ファーストレディーが口を滑らす
ジョー・バイデン米大統領が、2024年の大統領選に再出馬することをはじめて認め、選挙戦の前途を祝して乾杯していたことがわかった。
それは12月1日にホワイトハウスで行われたエマニュエル・マクロン仏大統領夫妻を迎えての公式晩餐会でのことで、出席者2人の話として6日のニューヨーク・タイムズ紙電子版が伝えた。

晩餐会では両首脳の挨拶と乾杯など公式の行事が終わり、報道陣も会場を退出して料理のサービスが始まっていた。メインテーブルにはバイデン大統領夫妻とマクロン大統領夫妻、仏政府の高官、それにナンシー・ペロシ下院議長ら米民主党幹部が座り会話が弾んでいった。

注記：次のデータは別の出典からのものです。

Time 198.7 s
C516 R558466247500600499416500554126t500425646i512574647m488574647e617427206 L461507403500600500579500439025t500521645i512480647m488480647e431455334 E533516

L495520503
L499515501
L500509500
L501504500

その時、ファーストレディーのジル・バイデンさんが日頃のフィットネス活動について自慢げにこう言った
「おかげで頭が冴えて、選挙運動の助けになっています」
その「選挙運動」という言葉をマクロン大統領は聞き逃さなかった。バイデン大統領が選挙運動をする、つまりは2024年に再出馬するかどうかは仏大統領にとっても米国滞在中の最大の関心事であったはずだからだ。仏大統領は即座にファーストレディにこう尋ねた。
「また選挙運動をするのですか?」
「もちろん」という答えが返ってきた。
そこでマクロン大統領はバイデン大統領の方に向き直り「おめでとう」と言ったという。
さらにマクロン大統領は、バイデン大統領の2024年の選挙戦の前途を祝す乾杯をメインテーブルの出席者に呼びかけ、マクロン大統領はワインをバイデン大統領はコカコーラの盃を上げた。

ニューヨーク・タイムズ紙はこの時の乾杯の発声について仏側の報道官に尋ねたが「記憶がない」とかわされ、ホワイトハウスにもコメントを求めたが記事を書いている時点では回答はなかったという。
高齢のバイデン軽んずべからず?
バイデン大統領はかねて2024年の大統領選への再出馬に意欲的だったが、就任すれば82歳という高齢が不安視されたり、インフレの深刻化や犯罪の増加などを共和党側から攻撃されて民主党内にも交代論が燻っていた。
それにもかかわらず11月の中間選挙では上院の多数を確保し、下院で破れたとはいえ僅差で大方が大負けと言った予想を覆したので民主党内の交代論がいっきに終息していったと言われる。
一方の共和党からも「バイデン軽んずべからず」という声が上がり始めた。
1994年の中間選挙で共和党を率いて下院で52議席、上院でも8議席逆転させて「中間選挙史上最大」と言われる逆転劇を演出したニュート・ギングリッジ元下院議長も自身のホームページで「共和党はバイデンを過小評価するのを止めるべきだ」と提言している。
「ドワイト・アイゼンハウワー大統領やロナルド・レーガン大統領は過小評価されることを好んだ。人々に恐れられるよりも好まれることを求めた。過小評価されることが彼らの大きな資産だったのだ。人々が彼らを笑い者にしているときに、彼らは目的達成に努力し政策の執行に努めていたのだ」
バイデン大統領も過小評価されることを喜んでいるのだろうか。